Slashdot Mirror


Dark Corners of the OpenXML Standard

Standard Disclaimer writes "Most here on Slashdot know that Microsoft released its OpenXML specification to counter ODF and to help preserve its market position, but most people probably aren't aware of all the interesting legacy code the OpenXML specification has brought to light. This article by Rob Weir details many of the crazy legacy features in the dark corners of OpenXML. As it concludes after analyzing specification requirements like suppressTopSpacingWP, 'so not only must an interoperable OOXML implementation first acquire and reverse-engineer a 14-year old version of Microsoft Word, it must also do the same thing with a 16-year old version of WordPerfect.'"

17 of 250 comments (clear)

  1. Backwards compatibility by Bob54321 · · Score: 3, Interesting

    I thought most people considered themselves lucky if there documents could open in successive versions of Office. Why would anyone want to implement support for really old versions if Microsoft does not do it themselves?

    --
    :(){ :|:& };:
  2. Re:The author is exactly right. by Zaiff+Urgulbunger · · Score: 2, Interesting

    Totally agree. I wonder how it managed to get approved by ECMA? IIRC only IBM didn't agree to its approval; all other parties (whoever they are) agreed. I don't understand what they felt was good about this "standard" especially given that ODF had already been approved.

  3. Don't forget the page counts... by Anonymous Coward · · Score: 5, Interesting


    ODF spec page count: 722.

    OpenXML spec page count: 6000 !!

  4. Re:Basically by Nicopa · · Score: 4, Interesting

    No.
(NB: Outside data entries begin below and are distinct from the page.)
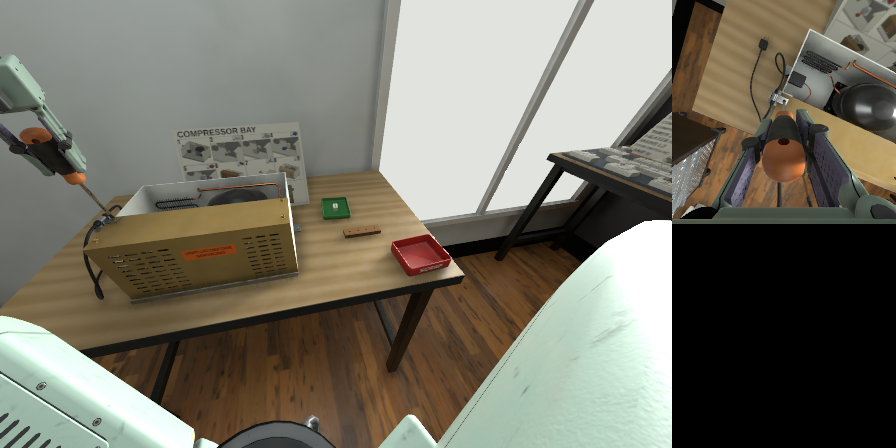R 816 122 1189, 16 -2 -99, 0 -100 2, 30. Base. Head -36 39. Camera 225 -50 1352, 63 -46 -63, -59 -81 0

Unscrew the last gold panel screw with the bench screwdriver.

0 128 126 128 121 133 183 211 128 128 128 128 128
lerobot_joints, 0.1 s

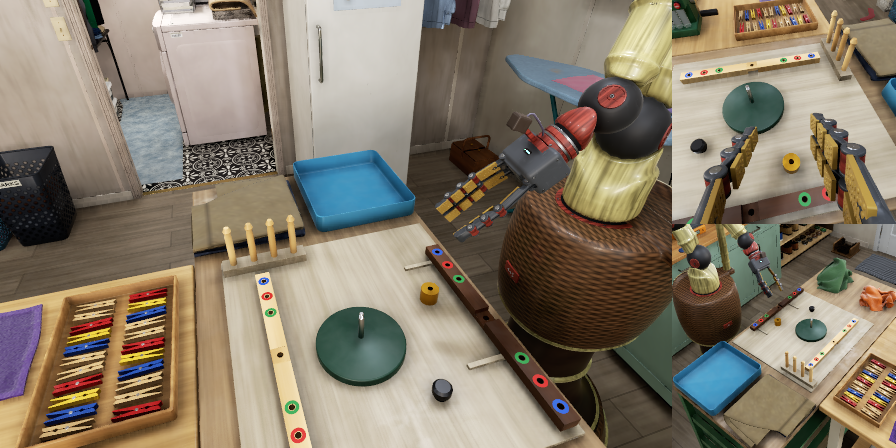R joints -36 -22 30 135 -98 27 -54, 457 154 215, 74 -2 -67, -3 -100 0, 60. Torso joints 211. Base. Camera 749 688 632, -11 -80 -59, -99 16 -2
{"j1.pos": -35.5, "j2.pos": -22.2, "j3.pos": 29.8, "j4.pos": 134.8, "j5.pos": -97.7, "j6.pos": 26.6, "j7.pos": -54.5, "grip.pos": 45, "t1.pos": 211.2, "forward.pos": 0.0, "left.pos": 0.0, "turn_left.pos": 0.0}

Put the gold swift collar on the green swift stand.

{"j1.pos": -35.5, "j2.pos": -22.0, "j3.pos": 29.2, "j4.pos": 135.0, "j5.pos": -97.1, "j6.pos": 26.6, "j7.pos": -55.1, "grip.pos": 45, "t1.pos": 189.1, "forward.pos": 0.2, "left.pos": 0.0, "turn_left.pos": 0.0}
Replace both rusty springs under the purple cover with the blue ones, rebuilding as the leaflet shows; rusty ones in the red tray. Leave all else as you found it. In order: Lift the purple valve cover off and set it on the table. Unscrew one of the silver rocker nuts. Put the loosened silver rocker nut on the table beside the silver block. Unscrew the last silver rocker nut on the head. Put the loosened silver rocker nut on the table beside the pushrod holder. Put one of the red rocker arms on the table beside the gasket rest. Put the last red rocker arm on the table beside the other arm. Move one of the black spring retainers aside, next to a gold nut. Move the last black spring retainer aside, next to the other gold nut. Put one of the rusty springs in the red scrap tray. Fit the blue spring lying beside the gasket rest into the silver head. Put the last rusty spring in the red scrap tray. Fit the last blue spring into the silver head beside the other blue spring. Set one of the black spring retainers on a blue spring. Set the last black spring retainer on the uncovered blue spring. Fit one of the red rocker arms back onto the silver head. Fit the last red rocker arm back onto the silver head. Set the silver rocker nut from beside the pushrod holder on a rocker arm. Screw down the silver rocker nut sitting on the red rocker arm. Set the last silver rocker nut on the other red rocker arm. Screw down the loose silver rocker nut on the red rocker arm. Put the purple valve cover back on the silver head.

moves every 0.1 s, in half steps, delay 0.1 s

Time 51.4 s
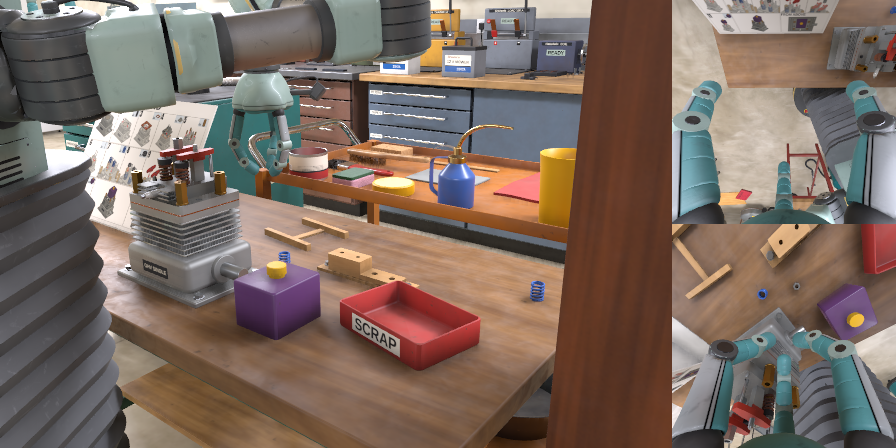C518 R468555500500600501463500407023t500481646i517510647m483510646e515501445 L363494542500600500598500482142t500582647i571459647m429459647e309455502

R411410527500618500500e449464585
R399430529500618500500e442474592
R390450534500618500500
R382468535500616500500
ODF has several real, factual, benefits. It might have been originated in a single product but... it reuses existing standard technologies (SVG, CSS...). It has properly designed XML tags that act as "markup", in OpenDocument xml tags act as container for chunks of data. ODF tries to separate content from style.

    And about your RTF suggestion... can I draw diagrams with RTF? Can I have a ToC? Can I do complex styling? Can I have a "galery" of styles? Can I include images? No. RTF is not a solution.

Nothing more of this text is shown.